Postby gunnarre » Wed Jul 29, 2020 12:53 pm

These types of GPU work units - (low atom count?) - seem to benefit from being fed by a CPU with high single core clocks. Typical gaming/graphics oriented systems with a fast GPU and a stock cooled CPU might actually make more PPD by stopping CPU folding while these WUs are running on the GPU, so the CPU can clock up to max stock "boost" frequencies on the single core polling the GPU. PPD/watt would also be better.
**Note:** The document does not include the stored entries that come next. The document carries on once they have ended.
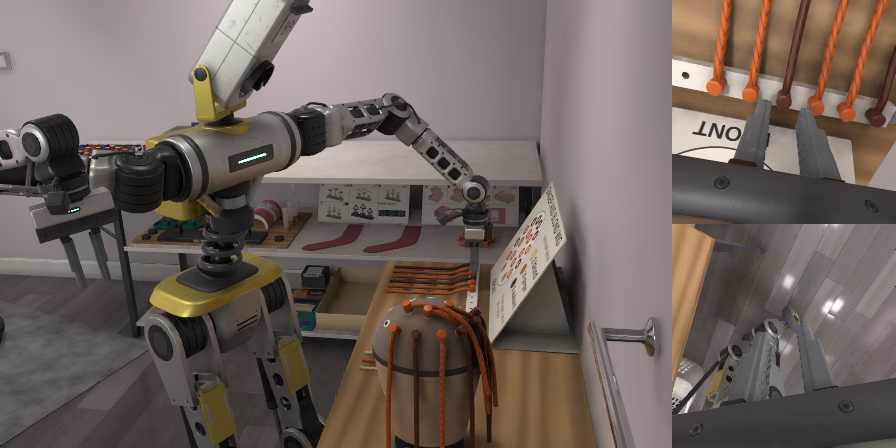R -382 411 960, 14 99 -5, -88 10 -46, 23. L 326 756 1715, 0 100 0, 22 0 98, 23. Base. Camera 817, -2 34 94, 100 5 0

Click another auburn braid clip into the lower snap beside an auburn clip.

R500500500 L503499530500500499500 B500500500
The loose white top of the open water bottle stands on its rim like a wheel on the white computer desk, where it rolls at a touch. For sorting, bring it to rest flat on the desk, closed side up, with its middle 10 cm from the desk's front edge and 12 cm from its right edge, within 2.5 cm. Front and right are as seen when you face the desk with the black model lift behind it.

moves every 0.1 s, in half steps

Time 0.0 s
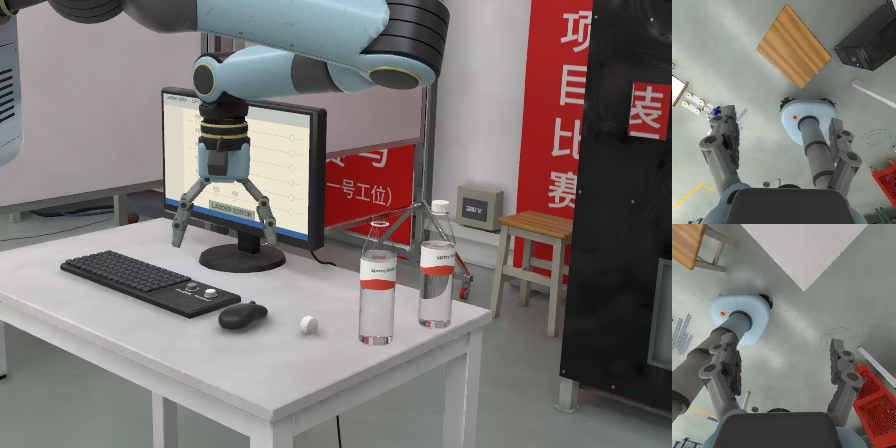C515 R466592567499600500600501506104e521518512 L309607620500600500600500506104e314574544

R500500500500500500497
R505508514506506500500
Production oriented systems with a modest GPU and many CPU cores likely won't benefit from stopping CPU folding, especially if is well cooled and "boost" is switched off (it's running all cores at the same frequency). In those systems, the CPU can be faster than the GPU and in some cases adding more threads to the CPU gives more PPD than configuring the GPU for folding - at least until CUDA support hopefully reduces CPU usage while GPU folding.
gunnarre
 
Posts: 181
Joined: Sun May 24, 2020 8:23 pm
Location: Norway

Re: Proj 13420 same variability as 13418

Postby bruce » Wed Jul 29, 2020 6:05 pm

The variablity HAS been reduced. Taken as a group, projects 13420 and 13421 are less variable. The really short WUs are now being assigned to slower GPUs and the fater ones are retained in 13420. That allows the average points for each group to be consistent with the GPU performace of half of the spectrum of FAH GPUs. It does not remove all variability when you consider the overall variability of a spectrum of P134xx assignments.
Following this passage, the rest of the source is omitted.